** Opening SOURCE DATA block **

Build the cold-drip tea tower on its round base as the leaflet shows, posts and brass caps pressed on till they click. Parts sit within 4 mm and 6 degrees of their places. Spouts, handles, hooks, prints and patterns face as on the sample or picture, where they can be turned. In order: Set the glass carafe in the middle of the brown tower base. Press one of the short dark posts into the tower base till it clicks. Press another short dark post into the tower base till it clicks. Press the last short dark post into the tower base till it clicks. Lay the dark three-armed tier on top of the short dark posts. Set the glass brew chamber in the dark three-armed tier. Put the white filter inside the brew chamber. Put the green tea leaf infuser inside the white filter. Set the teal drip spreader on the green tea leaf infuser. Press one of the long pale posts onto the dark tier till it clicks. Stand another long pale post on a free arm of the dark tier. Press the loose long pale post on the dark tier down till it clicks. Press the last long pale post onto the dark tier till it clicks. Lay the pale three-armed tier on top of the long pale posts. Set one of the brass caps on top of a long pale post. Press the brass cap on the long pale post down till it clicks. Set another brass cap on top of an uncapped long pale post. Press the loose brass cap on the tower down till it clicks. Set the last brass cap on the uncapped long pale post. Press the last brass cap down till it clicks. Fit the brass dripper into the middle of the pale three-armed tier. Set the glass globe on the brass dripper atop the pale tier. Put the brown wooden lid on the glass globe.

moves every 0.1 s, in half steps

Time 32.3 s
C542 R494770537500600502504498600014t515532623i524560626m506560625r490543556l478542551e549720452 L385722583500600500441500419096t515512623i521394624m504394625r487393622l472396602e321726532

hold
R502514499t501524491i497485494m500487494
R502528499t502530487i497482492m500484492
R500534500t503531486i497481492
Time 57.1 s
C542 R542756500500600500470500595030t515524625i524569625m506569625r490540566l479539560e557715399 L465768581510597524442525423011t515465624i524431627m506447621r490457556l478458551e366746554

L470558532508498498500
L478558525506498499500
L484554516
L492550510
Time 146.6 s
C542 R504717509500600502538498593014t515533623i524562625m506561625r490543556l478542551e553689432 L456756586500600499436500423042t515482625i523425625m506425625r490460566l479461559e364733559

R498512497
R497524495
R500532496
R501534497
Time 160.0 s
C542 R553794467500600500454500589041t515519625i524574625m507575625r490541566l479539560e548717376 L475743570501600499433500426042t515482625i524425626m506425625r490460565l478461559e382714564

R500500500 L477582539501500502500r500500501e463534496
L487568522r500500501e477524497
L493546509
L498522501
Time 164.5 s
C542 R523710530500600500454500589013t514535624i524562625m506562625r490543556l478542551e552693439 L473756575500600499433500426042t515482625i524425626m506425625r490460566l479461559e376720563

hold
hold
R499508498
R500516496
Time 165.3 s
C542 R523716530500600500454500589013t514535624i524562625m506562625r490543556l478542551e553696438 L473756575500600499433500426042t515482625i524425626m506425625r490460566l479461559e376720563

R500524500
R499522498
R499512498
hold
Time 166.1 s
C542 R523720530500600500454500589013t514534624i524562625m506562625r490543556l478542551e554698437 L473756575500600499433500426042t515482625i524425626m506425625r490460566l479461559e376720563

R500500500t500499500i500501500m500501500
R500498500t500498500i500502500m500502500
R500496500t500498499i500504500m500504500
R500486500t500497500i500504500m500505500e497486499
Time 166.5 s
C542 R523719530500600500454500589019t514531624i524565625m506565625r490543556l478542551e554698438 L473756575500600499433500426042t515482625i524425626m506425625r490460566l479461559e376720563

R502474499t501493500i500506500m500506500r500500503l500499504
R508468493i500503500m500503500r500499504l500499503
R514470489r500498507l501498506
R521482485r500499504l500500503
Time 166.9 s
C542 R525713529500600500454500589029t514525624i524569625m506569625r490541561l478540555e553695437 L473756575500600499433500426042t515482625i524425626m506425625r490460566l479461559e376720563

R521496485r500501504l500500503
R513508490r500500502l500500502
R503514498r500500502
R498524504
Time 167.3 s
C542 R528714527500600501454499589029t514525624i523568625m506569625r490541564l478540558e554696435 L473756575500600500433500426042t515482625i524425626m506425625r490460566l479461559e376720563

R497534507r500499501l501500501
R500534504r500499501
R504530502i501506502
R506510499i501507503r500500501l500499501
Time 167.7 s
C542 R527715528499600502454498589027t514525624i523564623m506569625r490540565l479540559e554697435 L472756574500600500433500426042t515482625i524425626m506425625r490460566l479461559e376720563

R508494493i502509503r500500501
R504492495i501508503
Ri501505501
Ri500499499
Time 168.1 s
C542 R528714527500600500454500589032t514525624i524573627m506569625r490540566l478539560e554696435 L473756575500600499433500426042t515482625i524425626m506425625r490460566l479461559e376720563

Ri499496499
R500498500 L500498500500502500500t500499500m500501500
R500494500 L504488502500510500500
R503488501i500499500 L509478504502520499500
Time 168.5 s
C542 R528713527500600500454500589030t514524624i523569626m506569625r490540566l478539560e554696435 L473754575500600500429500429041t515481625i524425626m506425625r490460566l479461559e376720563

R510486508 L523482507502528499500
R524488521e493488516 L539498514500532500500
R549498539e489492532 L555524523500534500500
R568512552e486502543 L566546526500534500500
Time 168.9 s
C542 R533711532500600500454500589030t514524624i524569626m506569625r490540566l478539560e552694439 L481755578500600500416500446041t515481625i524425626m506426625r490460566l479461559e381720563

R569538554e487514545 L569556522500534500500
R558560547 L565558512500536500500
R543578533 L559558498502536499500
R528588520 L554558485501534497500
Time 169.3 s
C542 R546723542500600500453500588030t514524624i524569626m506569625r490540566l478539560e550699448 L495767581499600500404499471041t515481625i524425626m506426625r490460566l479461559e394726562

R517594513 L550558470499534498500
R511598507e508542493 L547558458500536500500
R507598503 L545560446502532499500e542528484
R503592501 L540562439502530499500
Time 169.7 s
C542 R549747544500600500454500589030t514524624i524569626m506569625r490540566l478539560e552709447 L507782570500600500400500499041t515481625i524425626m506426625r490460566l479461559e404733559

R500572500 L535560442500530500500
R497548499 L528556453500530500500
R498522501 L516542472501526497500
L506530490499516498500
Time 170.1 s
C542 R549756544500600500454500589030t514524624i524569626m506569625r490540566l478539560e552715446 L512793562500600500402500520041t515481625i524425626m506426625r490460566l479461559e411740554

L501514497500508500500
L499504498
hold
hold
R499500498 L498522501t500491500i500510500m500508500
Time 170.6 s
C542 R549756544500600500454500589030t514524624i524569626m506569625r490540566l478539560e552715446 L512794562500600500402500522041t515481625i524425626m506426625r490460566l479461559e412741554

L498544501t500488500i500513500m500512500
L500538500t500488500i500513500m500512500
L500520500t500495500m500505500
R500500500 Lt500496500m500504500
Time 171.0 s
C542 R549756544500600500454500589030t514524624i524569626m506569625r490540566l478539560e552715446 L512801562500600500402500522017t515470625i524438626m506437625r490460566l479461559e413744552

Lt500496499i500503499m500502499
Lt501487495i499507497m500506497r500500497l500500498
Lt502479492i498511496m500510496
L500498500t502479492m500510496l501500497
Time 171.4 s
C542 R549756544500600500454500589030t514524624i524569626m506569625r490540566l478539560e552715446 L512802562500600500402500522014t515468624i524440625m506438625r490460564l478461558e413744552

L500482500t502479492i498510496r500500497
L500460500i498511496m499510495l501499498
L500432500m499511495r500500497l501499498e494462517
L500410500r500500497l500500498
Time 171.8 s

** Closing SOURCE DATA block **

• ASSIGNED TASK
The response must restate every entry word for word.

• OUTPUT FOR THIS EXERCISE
Build the cold-drip tea tower on its round base as the leaflet shows, posts and brass caps pressed on till they click. Parts sit within 4 mm and 6 degrees of their places. Spouts, handles, hooks, prints and patterns face as on the sample or picture, where they can be turned. In order: Set the glass carafe in the middle of the brown tower base. Press one of the short dark posts into the tower base till it clicks. Press another short dark post into the tower base till it clicks. Press the last short dark post into the tower base till it clicks. Lay the dark three-armed tier on top of the short dark posts. Set the glass brew chamber in the dark three-armed tier. Put the white filter inside the brew chamber. Put the green tea leaf infuser inside the white filter. Set the teal drip spreader on the green tea leaf infuser. Press one of the long pale posts onto the dark tier till it clicks. Stand another long pale post on a free arm of the dark tier. Press the loose long pale post on the dark tier down till it clicks. Press the last long pale post onto the dark tier till it clicks. Lay the pale three-armed tier on top of the long pale posts. Set one of the brass caps on top of a long pale post. Press the brass cap on the long pale post down till it clicks. Set another brass cap on top of an uncapped long pale post. Press the loose brass cap on the tower down till it clicks. Set the last brass cap on the uncapped long pale post. Press the last brass cap down till it clicks. Fit the brass dripper into the middle of the pale three-armed tier. Set the glass globe on the brass dripper atop the pale tier. Put the brown wooden lid on the glass globe.

moves every 0.1 s, in half steps

Time 32.3 s
C542 R494770537500600502504498600014t515532623i524560626m506560625r490543556l478542551e549720452 L385722583500600500441500419096t515512623i521394624m504394625r487393622l472396602e321726532

hold
R502514499t501524491i497485494m500487494
R502528499t502530487i497482492m500484492
R500534500t503531486i497481492
Time 57.1 s
C542 R542756500500600500470500595030t515524625i524569625m506569625r490540566l479539560e557715399 L465768581510597524442525423011t515465624i524431627m506447621r490457556l478458551e366746554

L470558532508498498500
L478558525506498499500
L484554516
L492550510
Time 146.6 s
C542 R504717509500600502538498593014t515533623i524562625m506561625r490543556l478542551e553689432 L456756586500600499436500423042t515482625i523425625m506425625r490460566l479461559e364733559

R498512497
R497524495
R500532496
R501534497
Time 160.0 s
C542 R553794467500600500454500589041t515519625i524574625m507575625r490541566l479539560e548717376 L475743570501600499433500426042t515482625i524425626m506425625r490460565l478461559e382714564

R500500500 L477582539501500502500r500500501e463534496
L487568522r500500501e477524497
L493546509
L498522501
Time 164.5 s
C542 R523710530500600500454500589013t514535624i524562625m506562625r490543556l478542551e552693439 L473756575500600499433500426042t515482625i524425626m506425625r490460566l479461559e376720563

hold
hold
R499508498
R500516496
Time 165.3 s
C542 R523716530500600500454500589013t514535624i524562625m506562625r490543556l478542551e553696438 L473756575500600499433500426042t515482625i524425626m506425625r490460566l479461559e376720563

R500524500
R499522498
R499512498
hold
Time 166.1 s
C542 R523720530500600500454500589013t514534624i524562625m506562625r490543556l478542551e554698437 L473756575500600499433500426042t515482625i524425626m506425625r490460566l479461559e376720563

R500500500t500499500i500501500m500501500
R500498500t500498500i500502500m500502500
R500496500t500498499i500504500m500504500
R500486500t500497500i500504500m500505500e497486499
Time 166.5 s
C542 R523719530500600500454500589019t514531624i524565625m506565625r490543556l478542551e554698438 L473756575500600499433500426042t515482625i524425626m506425625r490460566l479461559e376720563

R502474499t501493500i500506500m500506500r500500503l500499504
R508468493i500503500m500503500r500499504l500499503
R514470489r500498507l501498506
R521482485r500499504l500500503
Time 166.9 s
C542 R525713529500600500454500589029t514525624i524569625m506569625r490541561l478540555e553695437 L473756575500600499433500426042t515482625i524425626m506425625r490460566l479461559e376720563

R521496485r500501504l500500503
R513508490r500500502l500500502
R503514498r500500502
R498524504
Time 167.3 s
C542 R528714527500600501454499589029t514525624i523568625m506569625r490541564l478540558e554696435 L473756575500600500433500426042t515482625i524425626m506425625r490460566l479461559e376720563

R497534507r500499501l501500501
R500534504r500499501
R504530502i501506502
R506510499i501507503r500500501l500499501
Time 167.7 s
C542 R527715528499600502454498589027t514525624i523564623m506569625r490540565l479540559e554697435 L472756574500600500433500426042t515482625i524425626m506425625r490460566l479461559e376720563

R508494493i502509503r500500501
R504492495i501508503
Ri501505501
Ri500499499
Time 168.1 s
C542 R528714527500600500454500589032t514525624i524573627m506569625r490540566l478539560e554696435 L473756575500600499433500426042t515482625i524425626m506425625r490460566l479461559e376720563

Ri499496499
R500498500 L500498500500502500500t500499500m500501500
R500494500 L504488502500510500500
R503488501i500499500 L509478504502520499500
Time 168.5 s
C542 R528713527500600500454500589030t514524624i523569626m506569625r490540566l478539560e554696435 L473754575500600500429500429041t515481625i524425626m506425625r490460566l479461559e376720563

R510486508 L523482507502528499500
R524488521e493488516 L539498514500532500500
R549498539e489492532 L555524523500534500500
R568512552e486502543 L566546526500534500500
Time 168.9 s
C542 R533711532500600500454500589030t514524624i524569626m506569625r490540566l478539560e552694439 L481755578500600500416500446041t515481625i524425626m506426625r490460566l479461559e381720563

R569538554e487514545 L569556522500534500500
R558560547 L565558512500536500500
R543578533 L559558498502536499500
R528588520 L554558485501534497500
Time 169.3 s
C542 R546723542500600500453500588030t514524624i524569626m506569625r490540566l478539560e550699448 L495767581499600500404499471041t515481625i524425626m506426625r490460566l479461559e394726562

R517594513 L550558470499534498500
R511598507e508542493 L547558458500536500500
R507598503 L545560446502532499500e542528484
R503592501 L540562439502530499500
Time 169.7 s
C542 R549747544500600500454500589030t514524624i524569626m506569625r490540566l478539560e552709447 L507782570500600500400500499041t515481625i524425626m506426625r490460566l479461559e404733559

R500572500 L535560442500530500500
R497548499 L528556453500530500500
R498522501 L516542472501526497500
L506530490499516498500
Time 170.1 s
C542 R549756544500600500454500589030t514524624i524569626m506569625r490540566l478539560e552715446 L512793562500600500402500520041t515481625i524425626m506426625r490460566l479461559e411740554

L501514497500508500500
L499504498
hold
hold
R499500498 L498522501t500491500i500510500m500508500
Time 170.6 s
C542 R549756544500600500454500589030t514524624i524569626m506569625r490540566l478539560e552715446 L512794562500600500402500522041t515481625i524425626m506426625r490460566l479461559e412741554

L498544501t500488500i500513500m500512500
L500538500t500488500i500513500m500512500
L500520500t500495500m500505500
R500500500 Lt500496500m500504500
Time 171.0 s
C542 R549756544500600500454500589030t514524624i524569626m506569625r490540566l478539560e552715446 L512801562500600500402500522017t515470625i524438626m506437625r490460566l479461559e413744552

Lt500496499i500503499m500502499
Lt501487495i499507497m500506497r500500497l500500498
Lt502479492i498511496m500510496
L500498500t502479492m500510496l501500497
Time 171.4 s
C542 R549756544500600500454500589030t514524624i524569626m506569625r490540566l478539560e552715446 L512802562500600500402500522014t515468624i524440625m506438625r490460564l478461558e413744552

L500482500t502479492i498510496r500500497
L500460500i498511496m499510495l501499498
L500432500m499511495r500500497l501499498e494462517
L500410500r500500497l500500498
Time 171.8 s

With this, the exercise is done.